Abascal marcó un terreno en el que hasta ahora no se había entrado. Y ahí es por donde atacaron sus enemigos, buscando dejarlo como un friki trasnochado adicto a las teorías de la conspiración. Salieron a restregarles de usar el discurso de Steve Bannon y Marine Le Pen, e incluso una diputada podemita les reprochó los vínculos con los locales Fernando Paz y Juan E. Pflüger. Ahí es donde les duele a los que mandan y por ahí es donde VOX debería seguir.

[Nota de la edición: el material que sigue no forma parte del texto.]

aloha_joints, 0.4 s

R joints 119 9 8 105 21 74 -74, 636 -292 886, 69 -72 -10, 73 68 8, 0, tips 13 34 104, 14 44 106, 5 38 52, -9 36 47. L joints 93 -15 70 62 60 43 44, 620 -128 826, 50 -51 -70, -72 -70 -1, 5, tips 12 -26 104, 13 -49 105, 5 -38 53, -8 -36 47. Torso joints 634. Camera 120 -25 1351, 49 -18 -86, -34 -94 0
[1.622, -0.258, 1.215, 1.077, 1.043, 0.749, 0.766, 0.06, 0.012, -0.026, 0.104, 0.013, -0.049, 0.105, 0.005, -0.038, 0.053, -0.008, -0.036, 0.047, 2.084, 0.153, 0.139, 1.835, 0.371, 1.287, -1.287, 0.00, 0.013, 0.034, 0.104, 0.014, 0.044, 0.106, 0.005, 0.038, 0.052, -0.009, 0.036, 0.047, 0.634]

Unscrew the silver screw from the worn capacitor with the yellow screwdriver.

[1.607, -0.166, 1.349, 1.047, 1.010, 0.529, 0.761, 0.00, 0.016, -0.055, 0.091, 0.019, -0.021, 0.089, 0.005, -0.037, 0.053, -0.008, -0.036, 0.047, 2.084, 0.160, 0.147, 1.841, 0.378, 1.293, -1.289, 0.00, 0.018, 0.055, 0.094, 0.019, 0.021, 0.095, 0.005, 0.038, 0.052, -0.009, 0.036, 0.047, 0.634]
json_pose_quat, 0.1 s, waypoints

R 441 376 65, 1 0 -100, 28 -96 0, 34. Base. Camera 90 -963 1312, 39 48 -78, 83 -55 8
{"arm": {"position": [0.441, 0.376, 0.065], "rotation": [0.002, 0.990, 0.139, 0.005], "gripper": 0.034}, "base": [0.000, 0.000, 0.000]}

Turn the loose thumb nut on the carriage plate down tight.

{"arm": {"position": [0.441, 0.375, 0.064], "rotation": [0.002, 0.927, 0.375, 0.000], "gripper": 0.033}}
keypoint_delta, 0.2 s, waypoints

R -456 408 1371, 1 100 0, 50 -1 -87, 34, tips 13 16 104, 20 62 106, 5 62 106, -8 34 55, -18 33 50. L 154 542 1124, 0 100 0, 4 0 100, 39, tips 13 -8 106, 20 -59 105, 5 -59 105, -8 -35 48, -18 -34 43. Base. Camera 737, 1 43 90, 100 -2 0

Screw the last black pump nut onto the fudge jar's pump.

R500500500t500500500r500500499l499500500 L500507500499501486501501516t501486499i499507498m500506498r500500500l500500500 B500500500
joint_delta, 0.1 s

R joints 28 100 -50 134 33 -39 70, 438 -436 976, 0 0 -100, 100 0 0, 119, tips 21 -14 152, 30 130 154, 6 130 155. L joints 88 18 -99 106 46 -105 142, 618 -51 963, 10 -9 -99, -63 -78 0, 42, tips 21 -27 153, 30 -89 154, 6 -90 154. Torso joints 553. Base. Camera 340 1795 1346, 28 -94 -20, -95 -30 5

Cuando el partido de Abascal era una insignificante escisión del PP comenzó a diferenciarse en el mapa político español a partir de su participación, en enero de 2017, en la cumbre europea de los entonces llamados partidos de la alt-right celebrado en Coblenza (Alemania). Allí se reunieron Matteo Salvini, Marine Le Pen, Geert Wilders, Harald Vilimsky y Frauke Petry, entre otros dirigentes, en una cumbre que tuvo por objetivo estrechar las relaciones entre las diferentes organizaciones que denuncian el multiculturalismo y que defienden la identidad nacional y europea de sus pueblos frente las políticas mundialistas. Y allí estuvo Santiago Abascal invitado como el único extraparlamentario por entonces. Hoy es el nuevo líder de la oposición en España.

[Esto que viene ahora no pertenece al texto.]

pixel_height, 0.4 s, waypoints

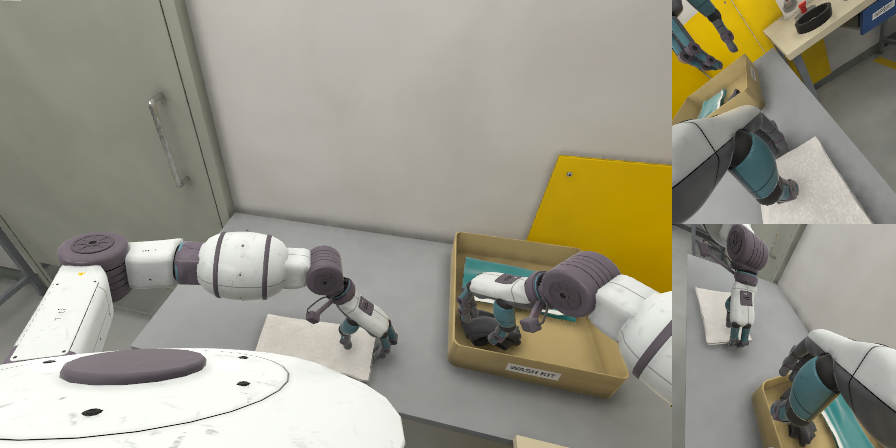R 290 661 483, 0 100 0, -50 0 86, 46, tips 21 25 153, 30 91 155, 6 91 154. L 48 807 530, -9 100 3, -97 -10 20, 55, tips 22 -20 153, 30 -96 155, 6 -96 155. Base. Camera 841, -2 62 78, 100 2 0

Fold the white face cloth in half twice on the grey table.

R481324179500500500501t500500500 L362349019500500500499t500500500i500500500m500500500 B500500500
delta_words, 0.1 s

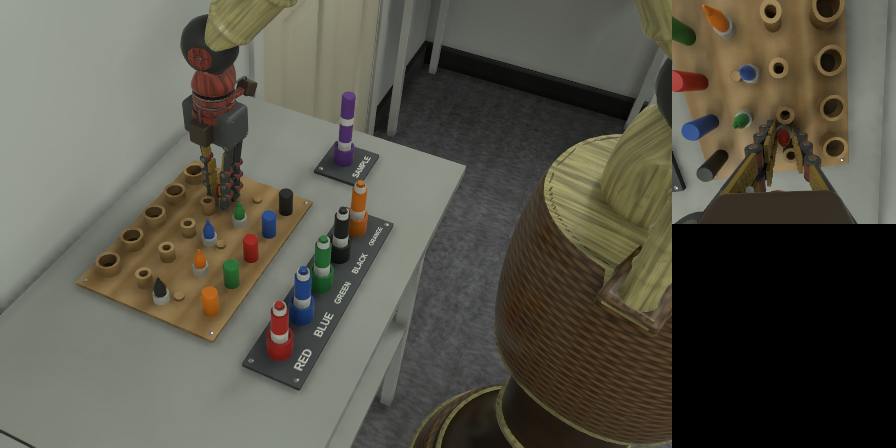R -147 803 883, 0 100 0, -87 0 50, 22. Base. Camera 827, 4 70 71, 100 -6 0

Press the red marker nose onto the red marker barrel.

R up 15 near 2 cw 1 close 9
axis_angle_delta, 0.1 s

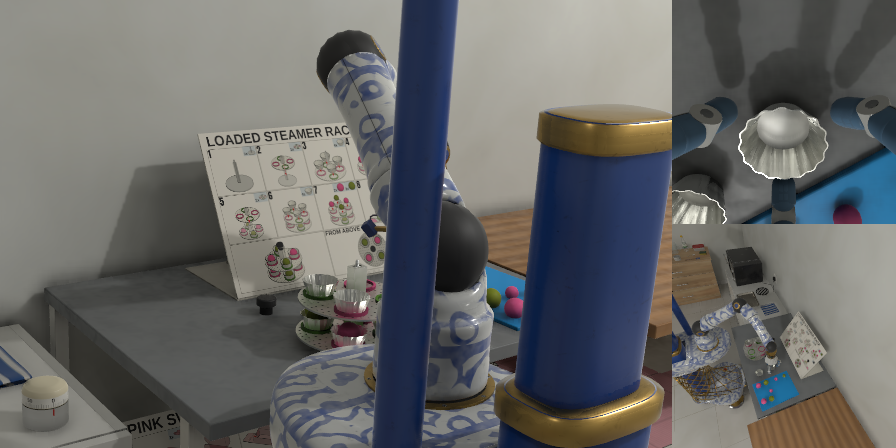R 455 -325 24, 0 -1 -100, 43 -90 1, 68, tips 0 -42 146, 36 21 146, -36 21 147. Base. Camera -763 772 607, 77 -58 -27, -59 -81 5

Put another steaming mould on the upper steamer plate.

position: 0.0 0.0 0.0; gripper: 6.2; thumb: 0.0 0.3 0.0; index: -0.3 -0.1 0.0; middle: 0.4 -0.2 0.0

La diferencia con la partidocracia y las elites dominantes parece evidente, y desde ahí debería empezar a andar, o a seguir el camino sin complejos y sin pretender agradar a los que siempre lo despreciaran, nunca lo votaran e intentarán alejarlo de esa mayoría silenciosa disidente. VOX necesita también cuidar de sus militantes con una estructura interna que no repita los vicios de los que viven de la política y minan los partidos desde dentro. Si VOX se alejase de esa línea doctrinal disidente, tarde o temprano caería en ese centrismo convirtiéndose en un nuevo PP, en un fraude y desilusión.

Sanchez le pidió a Casado “cortar con la ultraderecha y que vote no” y Casado obedeció sumándose al coro y al cordón sanitario. Por algo será. Abascal advirtió: “Vienen tiempos muy duros para los españoles y la bancada de VOX. Pero España saldrá adelante, España prevalecerá a pesar de ustedes”.

Están ustedes solos”, espetaron soberbios y desafiantes desde la tribuna. La alternativa patriótica no tendrá aún los números en el Congreso, pero son millones que sin estridencia están en las fábricas, los negocios, las escuelas, los barrios y la calle. Sí, hoy están solos con millones de españoles.